We introduce EXIT, an extractive context compression framework that enhances both the effectiveness and efficiency of retrieval-augmented generation (RAG) in question answering (QA). Current RAG systems often struggle when retrieval models fail to rank the most relevant documents, leading to the inclusion of more context at the expense of latency and accuracy. While abstractive compression methods can drastically reduce token counts, their token-by-token generation process significantly increases end-to-end latency. Conversely, existing extractive methods reduce latency but rely on independent, non-adaptive sentence selection, failing to fully utilize contextual information. EXIT addresses these limitations by classifying sentences from retrieved documents - while preserving their contextual dependencies - enabling parallelizable, context-aware extraction that adapts to query complexity and retrieval quality. Our evaluations on both single-hop and multi-hop QA tasks show that EXIT consistently surpasses existing compression methods and even uncompressed baselines in QA accuracy, while also delivering substantial reductions in inference time and token count. By improving both effectiveness and efficiency, EXIT provides a promising direction for developing scalable, high-quality QA solutions in RAG pipelines. Our code is available at https://github.com/ThisIsHwang/EXIT

Paper Structure

This paper contains 45 sections, 5 equations, 10 figures, 23 tables.

Figures (10)

  • Figure 1: Average QA accuracy (EM) and efficiency (Total Latency) across various compression methods using Contriever-MSMARCO as the retriever and Llama-3.1-8b-Instruct as the reader. Experiments were conducted on a single A100-80GB GPU, and latency (in seconds) was averaged over all samples from these datasets.
  • Figure 2: Overview of our framework. First, the retrieved document is split into sentences. Next, each sentence is classified as either "Yes" or "No" using the Compressor. Finally, sentences with scores above the threshold are recombined in their original order to complete the compression.
  • Figure 3: Performance analysis on HQA across different Top-$k$ values (1, 5, 10, 20, 30), comparing accuracy, token retention, and inference latency between baselines and our method.
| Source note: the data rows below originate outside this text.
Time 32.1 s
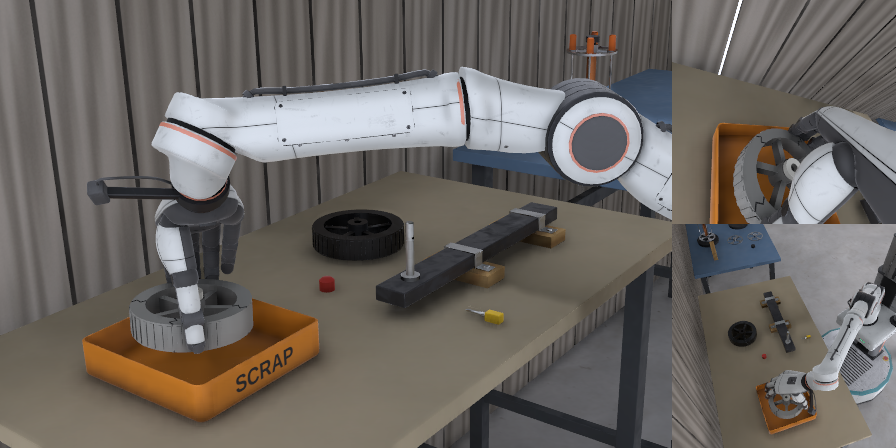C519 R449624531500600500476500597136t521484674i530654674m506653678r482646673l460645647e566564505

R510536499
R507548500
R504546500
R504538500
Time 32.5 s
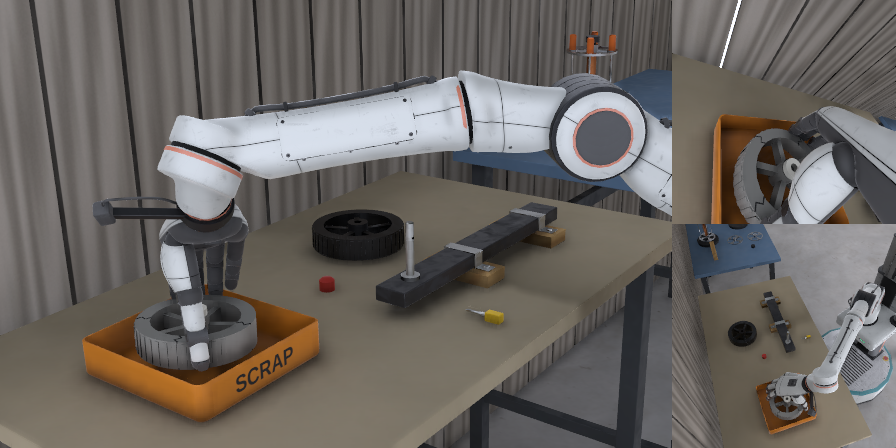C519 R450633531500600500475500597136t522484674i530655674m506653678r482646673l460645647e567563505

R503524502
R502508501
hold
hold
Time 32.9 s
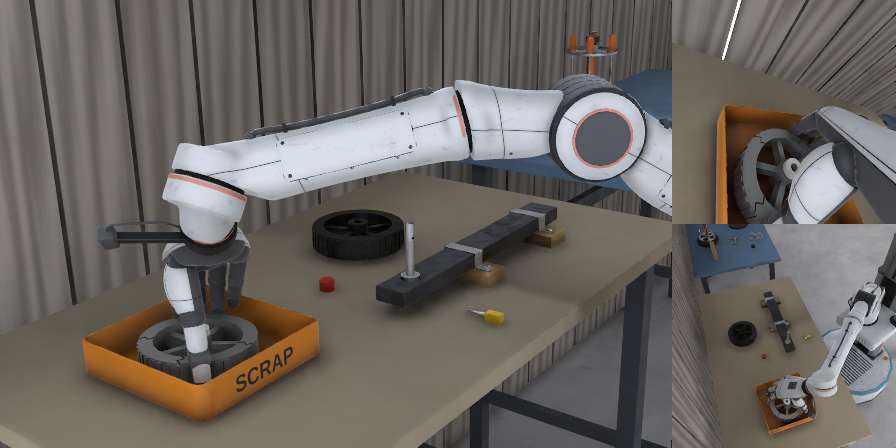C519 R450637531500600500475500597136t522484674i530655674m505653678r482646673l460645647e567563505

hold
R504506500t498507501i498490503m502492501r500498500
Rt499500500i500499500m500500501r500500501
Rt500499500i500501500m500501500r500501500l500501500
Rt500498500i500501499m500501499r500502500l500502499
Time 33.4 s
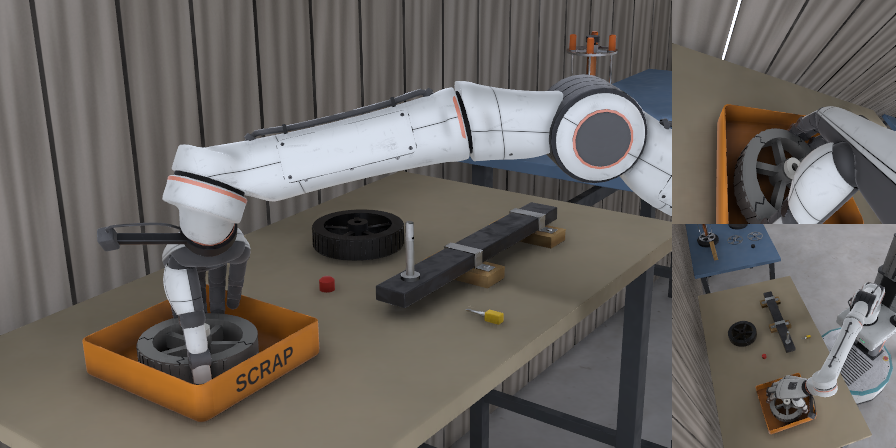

All experiments were conducted on a single A100-80GB GPU.
  • Figure 4: Comparison of compression and reading latency across baselines and our method in QA setting. Experiments were conducted on a single A100 GPU.
  • Figure 5: Ablation on HQA comparing EM scores and latency for different model configurations within EXIT (red dot). CompAct and Original Docs are included as indicators. Experiments on a single A100-80GB GPU.